Member of the Popular Front for the Liberation of Palestine

Personal details
- Party: Popular Front for the Liberation of Palestine
- Parent: d. 2014 (mother);
- Militant Wing: Abu Ali Mustafa Brigades Then called the "Red Eagle Brigades"

= Hamdi Quran =

Palestinian assassin

Hamdi Quran (حمدي قرعان) is a member of the Popular Front for the Liberation of Palestine (PFLP). He was one of a four-man PFLP team who, on 17 October 2001 assassinated Rehavam Ze'evi, the founder of the right-wing Moledet party, who mainly advocated for "population transfer".

In 2002, Quran was sentenced by the Palestinian National Authority to 18 years for the crime and imprisoned in a Jericho prison under the supervision of British and American wardens under a deal worked out between US President, George W. Bush and Israeli Prime Minister, Ariel Sharon, in April 2002.
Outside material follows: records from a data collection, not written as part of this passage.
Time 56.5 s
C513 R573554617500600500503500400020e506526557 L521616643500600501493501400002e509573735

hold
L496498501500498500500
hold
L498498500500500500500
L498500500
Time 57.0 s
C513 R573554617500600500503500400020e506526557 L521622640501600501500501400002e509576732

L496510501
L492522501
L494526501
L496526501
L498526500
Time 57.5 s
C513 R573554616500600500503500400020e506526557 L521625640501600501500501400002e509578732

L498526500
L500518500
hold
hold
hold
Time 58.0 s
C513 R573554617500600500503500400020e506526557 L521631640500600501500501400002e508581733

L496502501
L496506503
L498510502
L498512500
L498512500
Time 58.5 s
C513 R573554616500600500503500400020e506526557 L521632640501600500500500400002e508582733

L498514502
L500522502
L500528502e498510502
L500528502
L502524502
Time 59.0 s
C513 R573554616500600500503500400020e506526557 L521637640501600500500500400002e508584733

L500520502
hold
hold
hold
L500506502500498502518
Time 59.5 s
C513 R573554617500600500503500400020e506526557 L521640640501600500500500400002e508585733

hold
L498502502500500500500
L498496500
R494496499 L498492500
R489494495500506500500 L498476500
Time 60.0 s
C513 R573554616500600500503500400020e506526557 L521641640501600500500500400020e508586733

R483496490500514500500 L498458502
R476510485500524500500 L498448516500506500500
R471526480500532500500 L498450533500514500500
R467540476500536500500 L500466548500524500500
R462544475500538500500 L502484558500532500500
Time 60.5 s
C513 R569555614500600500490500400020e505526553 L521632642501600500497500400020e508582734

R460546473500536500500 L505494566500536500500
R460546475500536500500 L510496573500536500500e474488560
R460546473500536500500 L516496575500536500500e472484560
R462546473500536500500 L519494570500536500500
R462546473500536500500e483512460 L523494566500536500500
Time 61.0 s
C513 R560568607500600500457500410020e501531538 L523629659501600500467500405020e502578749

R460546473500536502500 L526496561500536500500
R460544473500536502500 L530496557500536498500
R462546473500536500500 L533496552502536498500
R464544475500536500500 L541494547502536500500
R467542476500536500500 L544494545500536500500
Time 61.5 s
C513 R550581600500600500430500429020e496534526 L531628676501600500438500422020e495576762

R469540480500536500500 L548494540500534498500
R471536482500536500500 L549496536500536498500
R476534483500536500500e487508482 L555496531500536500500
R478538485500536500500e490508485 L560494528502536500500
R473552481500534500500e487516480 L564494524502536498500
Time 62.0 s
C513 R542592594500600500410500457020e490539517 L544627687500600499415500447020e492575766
== Hamas release attempt and Israeli capture ==

In early 2006, the newly elected Hamas government announced its intention to release Ze'evi's assassins. The US and British supervisors guarding the Palestinian prisoners in Jericho prison were removed due to safety concerns on 14 March 2006, and on the same day the Israel Defense Forces besieged the prison in Operation Bringing Home the Goods, taking Quran and five other security prisoners into Israeli custody. Quran was sentenced by an Israeli court to life imprisonment for the Zeevi assassination, and was given 100 years for other shootings and bombings against Israelis.

== Family ==

In December 2014, his mother died while he was in prison.

== Depiction in arts and media ==

Quran features prominently in a PFLP song about the assassination 17 أكتوبر زغرد كاتم الصوت often shortened to 17 أكتوبر and a short documentary video the party media office made about the assassination.